WASHINGTON - September 30 - While President Clinton announces budget surplus figures today, some economists and poverty specialists are challenging the idea that poverty is receding as a national problem. Among those available for comment are:

ANURADHA MITTAL, amittal@igc.org, www.foodfirst.org
Policy Director at the Institute for Food and Development Policy - Food First, Mittal said: "Extreme poverty is growing fastest among young children. The United States already has the highest child poverty rate in the industrialized world."

 

  • DIANA PEARCE, pearce@u.washington.edu
    Professor at the School of Social Work at the University of Washington in Seattle, Pearce said: "What is happening at the median hides what is happening at the ends of the distribution." Particularly for women-maintained families, poverty is increasing. "Now, 54.5 percent of poor families are maintained by women alone."

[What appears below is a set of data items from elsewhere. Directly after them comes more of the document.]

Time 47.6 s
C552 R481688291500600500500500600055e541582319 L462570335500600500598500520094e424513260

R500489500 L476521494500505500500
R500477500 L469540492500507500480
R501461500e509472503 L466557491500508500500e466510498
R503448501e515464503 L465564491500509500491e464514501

  • CHUCK SHEKETOF, csheketoff@ocpp.org, www.ocpp.org
    Executive Director of the Oregon Center for Public Policy, Sheketoff questioned the decline in the Census Bureau's poverty rate announced last week. "We did not have a decline in the number of people in poverty (35.6 million), only the poverty rate -- and only slightly -- from 13.7 to 13.3 percent. Meanwhile, you're seeing big declines in welfare caseloads. We are seeing basically the same number of poor people with less of a safety net."
  • FRANCES FOX PIVEN, fpiven@email.gc.cuny.edu
    Piven is Distinguished Professor of Political Science and Sociology at the Graduate School and University Center of the City University of New York. Her books include "The Breaking of the American Social Compact." Piven noted that while the 13.3 percent poverty figure continues a drop of the last few years, "the poverty rate was a little over 11 percent in the mid-1970s. We are still far away from where we should be. Moreover, this 13.3 percent is at the peak of a boom that is just now slowing down... Nor do these figures show the full effects of the welfare reform legislation passed two years ago. Welfare time limits have yet to take effect. In the meantime, some of the people who have gotten off welfare have gotten jobs, and that's good, but some have gone deeper into poverty."

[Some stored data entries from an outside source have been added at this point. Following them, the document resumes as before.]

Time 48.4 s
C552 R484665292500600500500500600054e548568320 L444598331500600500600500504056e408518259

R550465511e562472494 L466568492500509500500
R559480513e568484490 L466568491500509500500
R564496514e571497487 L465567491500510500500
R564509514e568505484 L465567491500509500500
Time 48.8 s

  • GWENDOLYN MINK, mink@cats.ucsc.edu
    Mink, professor of politics at the University of California at Santa Cruz and author of "Welfare's End," said: "The poverty level for a family of three is very, very low -- $13,650 per year. A living wage, by comparison, would pay $25,907 per year. That's a huge gap... Most stunning about the new poverty statistics is how disproportionately meager has been poor people's share of the recent prosperity."